In 1876, Witt proposed that dye molecules contain two groups; the chromophore and the auxochrome. The chromophore is a group of atoms which control the colour of the dye. At that time, Witt suggested that the auxochrome was a salt-forming group, which helped to improve the colour of the dye. His theory was later modified when it was discovered that the chromophore is usually electron-withdrawing, and auxochromes are normally electron-donating. The two groups are connected by a conjugated system2.
So how can a dye molecule's hue be altered? A bathochromic shift may be caused by increasing the electron-withdrawing power of the chromophore (X or Y), increasing the electron-donating power of the auxochrome (Y or X) and by increasing the length of the conjugated system connecting the two2. (It must be remembered that the system shown below is symmetrical, so the chromophore and auxochrome are interchangeable here, but this is not always the case.)
The position of the chromophore and auxochrome also has an effect. In general, the meta position (M) has the shortest wavelength, and the para (P) and ortho (O) absorption wavelengths are approximately equal, and longer than meta. Again this is due to resonance forms.
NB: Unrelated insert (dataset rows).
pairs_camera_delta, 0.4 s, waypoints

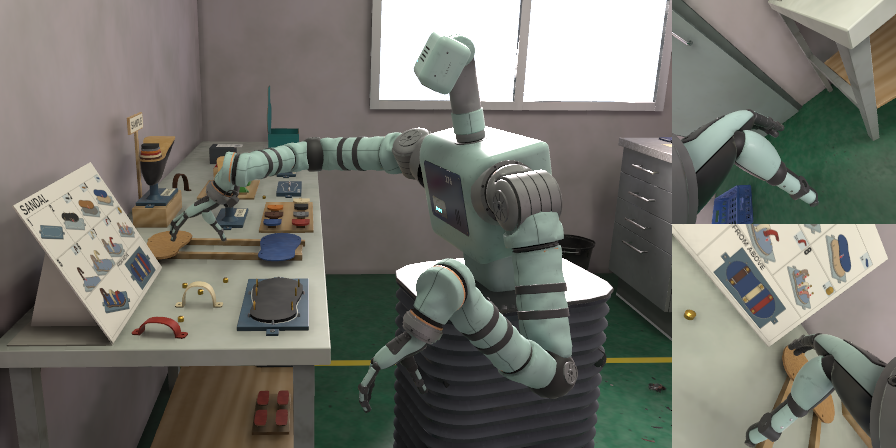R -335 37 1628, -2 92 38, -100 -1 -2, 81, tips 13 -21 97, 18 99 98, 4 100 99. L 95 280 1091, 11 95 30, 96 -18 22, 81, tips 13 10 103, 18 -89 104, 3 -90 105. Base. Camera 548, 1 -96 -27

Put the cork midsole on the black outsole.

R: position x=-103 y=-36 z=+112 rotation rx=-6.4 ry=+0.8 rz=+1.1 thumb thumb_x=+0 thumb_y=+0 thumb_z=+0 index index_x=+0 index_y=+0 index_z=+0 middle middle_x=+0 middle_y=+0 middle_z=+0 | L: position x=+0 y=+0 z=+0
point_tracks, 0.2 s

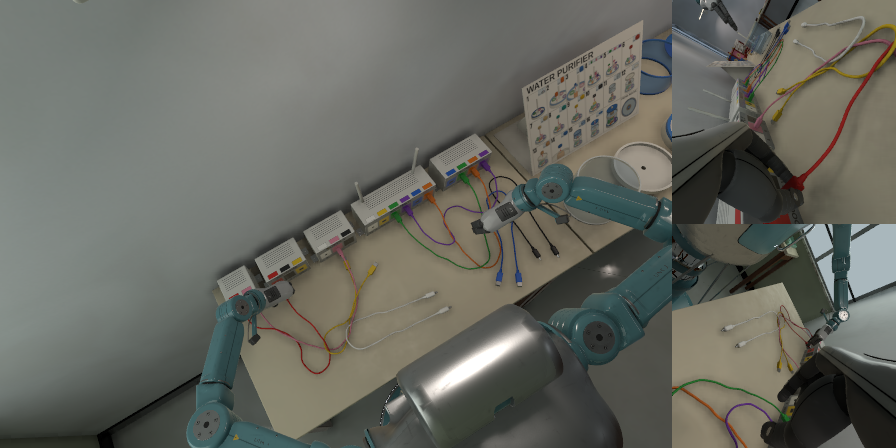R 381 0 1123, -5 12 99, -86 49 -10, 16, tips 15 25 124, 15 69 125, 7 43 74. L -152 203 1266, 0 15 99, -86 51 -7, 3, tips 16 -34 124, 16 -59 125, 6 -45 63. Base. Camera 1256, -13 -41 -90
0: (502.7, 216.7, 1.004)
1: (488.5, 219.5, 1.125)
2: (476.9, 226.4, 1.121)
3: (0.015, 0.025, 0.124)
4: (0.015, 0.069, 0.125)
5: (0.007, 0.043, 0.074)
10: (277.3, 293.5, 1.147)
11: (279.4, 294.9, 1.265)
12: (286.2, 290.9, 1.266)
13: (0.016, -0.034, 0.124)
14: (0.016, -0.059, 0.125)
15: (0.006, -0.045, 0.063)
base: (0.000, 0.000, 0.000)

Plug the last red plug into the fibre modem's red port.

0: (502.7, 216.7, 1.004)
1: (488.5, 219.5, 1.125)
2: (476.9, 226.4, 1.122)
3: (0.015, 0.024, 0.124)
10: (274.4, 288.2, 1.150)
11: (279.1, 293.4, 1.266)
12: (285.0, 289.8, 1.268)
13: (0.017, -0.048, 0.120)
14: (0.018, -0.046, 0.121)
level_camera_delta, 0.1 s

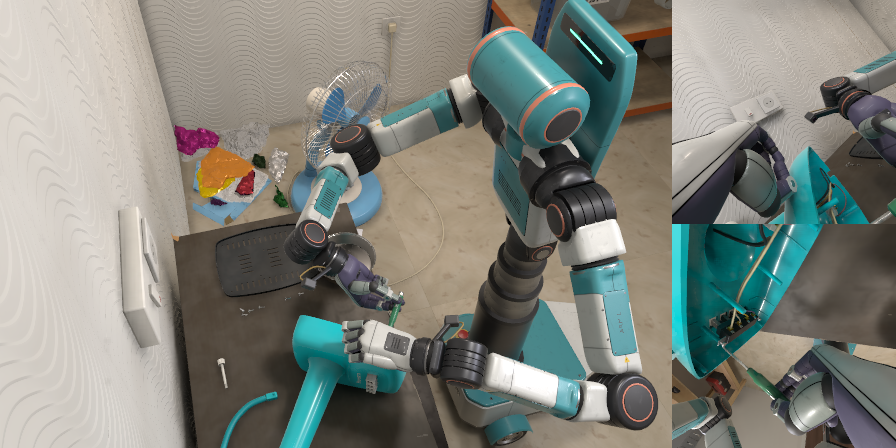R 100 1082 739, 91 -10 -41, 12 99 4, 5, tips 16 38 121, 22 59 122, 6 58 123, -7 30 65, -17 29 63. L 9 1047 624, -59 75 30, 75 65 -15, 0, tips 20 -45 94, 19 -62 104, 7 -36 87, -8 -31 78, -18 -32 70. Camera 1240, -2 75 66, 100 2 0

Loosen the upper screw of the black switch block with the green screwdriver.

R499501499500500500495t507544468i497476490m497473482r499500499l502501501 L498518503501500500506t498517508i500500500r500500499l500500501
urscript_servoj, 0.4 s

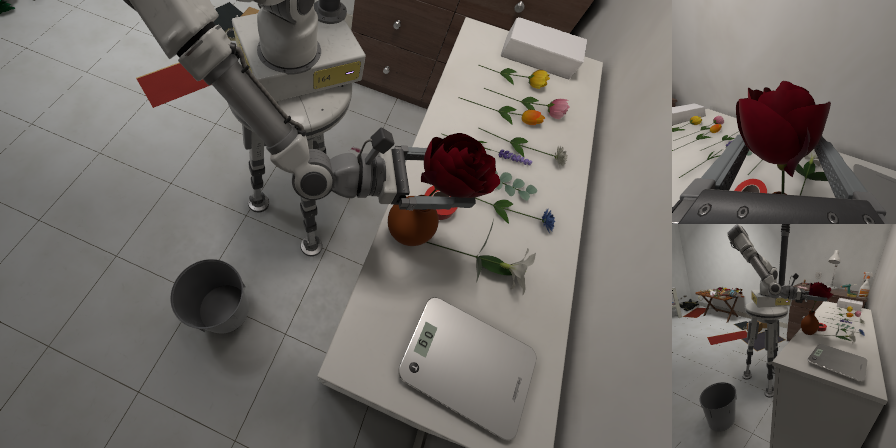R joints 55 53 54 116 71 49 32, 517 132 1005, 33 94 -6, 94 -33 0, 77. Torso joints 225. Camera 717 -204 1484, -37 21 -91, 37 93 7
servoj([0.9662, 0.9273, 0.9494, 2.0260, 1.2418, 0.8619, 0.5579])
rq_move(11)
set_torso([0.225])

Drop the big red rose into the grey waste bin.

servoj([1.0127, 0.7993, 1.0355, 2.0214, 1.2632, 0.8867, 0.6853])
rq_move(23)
The molar extinction co-efficient indicates the strength of a dye at low concentrations. It can be calculated using the Beer-Lambert Law
A = ecl
where A is the absorbance of the dye at a particular wavelength, e is the molar extinction co-efficient, c is the concentration of the dye and l is the path-length through the cell2.
The brightness is best described by the shape of the absorbance band; if the band is narrow and sharp, then the dye is bright, if broad, then the dye is dull. This is due to other wavelengths absorbed by the dye, other than the one which causes the hue. The superposition of these determines how broad an absorption band is2.